= Flight review =

A flight review is a study program and flight instructor examination of aviation piloting skills. Periodic flight reviews are a pilot licensing requirement mandated by the aviation authorities of many countries. These reviews take different forms in different countries.

== Flight reviews in the United States ==
In the United States, flight reviews are required every two years, and thus were formerly called biennial flight reviews (BFRs).

For holders of pilot certificates issued by the U.S. Federal Aviation Administration (FAA), a flight review is required of every active holder of a U.S. pilot certificate at least every two years. The flight review consists of at least 1 hour of ground instruction and 1 hour in-flight with a qualified flight instructor, although completion of any Phase of the FAA WINGS program also satisfies the requirement for a flight review.

Federal Aviation Regulation (FAR) 61.56 specifies that the review must include:
1. A review of the current general operating and flight rules of part 91 of the FAR; and
2. A review of those maneuvers and procedures that, at the discretion of the person giving the review, are necessary for the pilot to demonstrate the safe exercise of the privileges of the pilot certificate.

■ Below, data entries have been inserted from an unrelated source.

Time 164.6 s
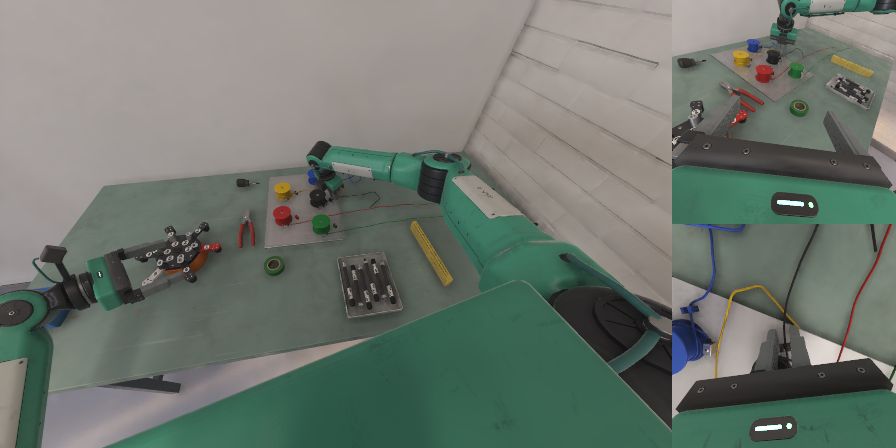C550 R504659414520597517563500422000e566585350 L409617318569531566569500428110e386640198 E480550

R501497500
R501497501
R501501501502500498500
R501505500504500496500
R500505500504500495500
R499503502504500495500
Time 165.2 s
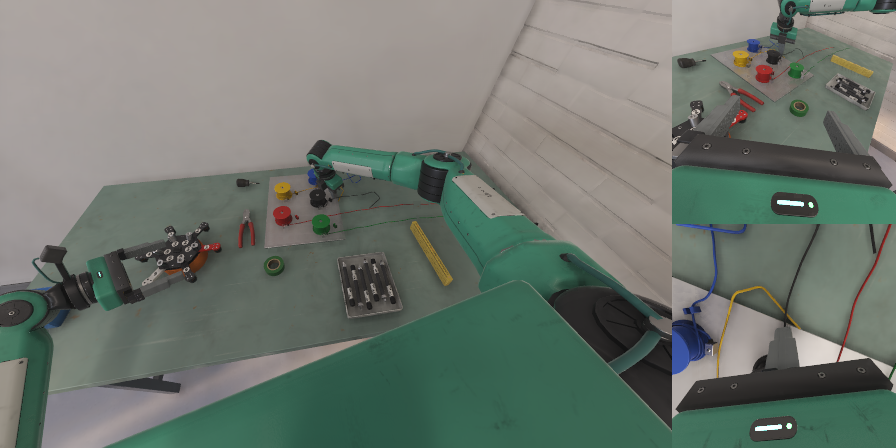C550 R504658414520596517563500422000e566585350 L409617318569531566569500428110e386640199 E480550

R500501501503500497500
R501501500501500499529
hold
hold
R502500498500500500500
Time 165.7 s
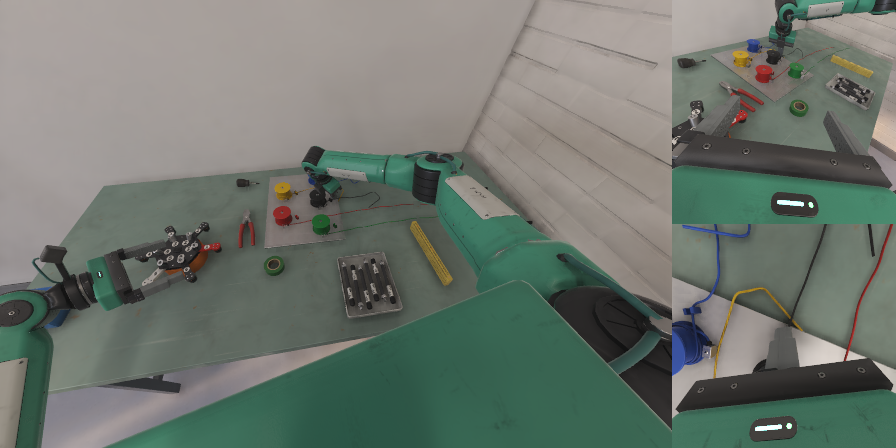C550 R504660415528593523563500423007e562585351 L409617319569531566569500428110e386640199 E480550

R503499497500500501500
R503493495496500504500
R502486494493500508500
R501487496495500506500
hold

Before being able to act as pilot in command (PIC) in the United States, a pilot must have completed a flight review within the previous 24 calendar months. The FAA and instructors are quick to point out that it is not a pass/fail or graded test. There are no pass or fail criteria, although the instructor giving it can decline to endorse the pilot's log book to certify that a flight review has been completed.

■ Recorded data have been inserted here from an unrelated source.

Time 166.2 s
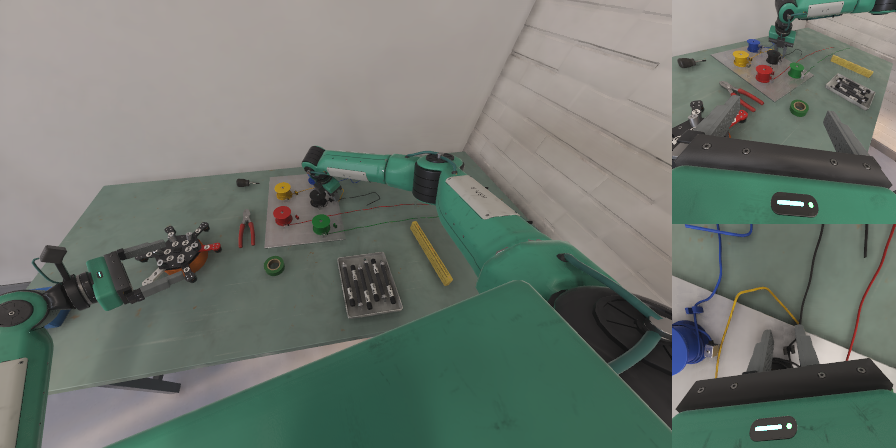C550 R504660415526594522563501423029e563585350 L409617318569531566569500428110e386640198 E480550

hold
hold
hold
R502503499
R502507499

A flight test (administered by an FAA representative Designated Pilot Examiner) that leads to a new certificate or rating may be substituted for the flight review. A proficiency check conducted by a Certified Flight Instructor for an additional Sport Pilot privilege may also be substituted for a flight review.

Completion of a proficiency check administered by a check pilot (typically air carrier pilots) can also be used.